Solution: Using the formula: H = (u² * sin²θ) / (2g). H = (20² * (1/2)) / (2 * 9.8) = 10.2 m, approximately 10 m.

Steps: 11

Step 1: Identify the given values. The initial speed (u) is 20 m/s, the angle (θ) is 30 degrees, and the acceleration due to gravity (g) is approximately 9.8 m/s².
Step 2: Convert the angle from degrees to radians if necessary, but here we can use the sine function directly for 30 degrees.
Step 3: Calculate sin(30 degrees). The sine of 30 degrees is 0.5.
Step 4: Use the formula for maximum height: H = (u² * sin²θ) / (2g).

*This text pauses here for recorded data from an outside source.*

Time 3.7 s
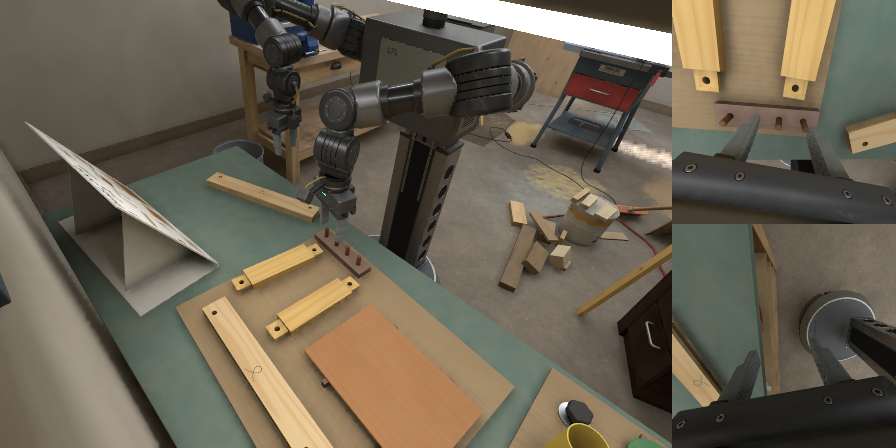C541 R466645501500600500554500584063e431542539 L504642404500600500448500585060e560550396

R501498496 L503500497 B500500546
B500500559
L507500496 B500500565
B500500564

Step 5: Substitute the values into the formula: H = (20² * (0.5)²) / (2 * 9.8).
Step 6: Calculate 20², which is 400.
Step 7: Calculate (0.5)², which is 0.25.
Step 8: Multiply 400 by 0.25 to get 100.
Step 9: Calculate 2 * 9.8, which is 19.6.
Step 10: Divide 100 by 19.6 to find H: H = 100 / 19.6 ≈ 5.1 m.
Step 11: Round the answer to the nearest whole number if needed. The maximum height is approximately 5 m.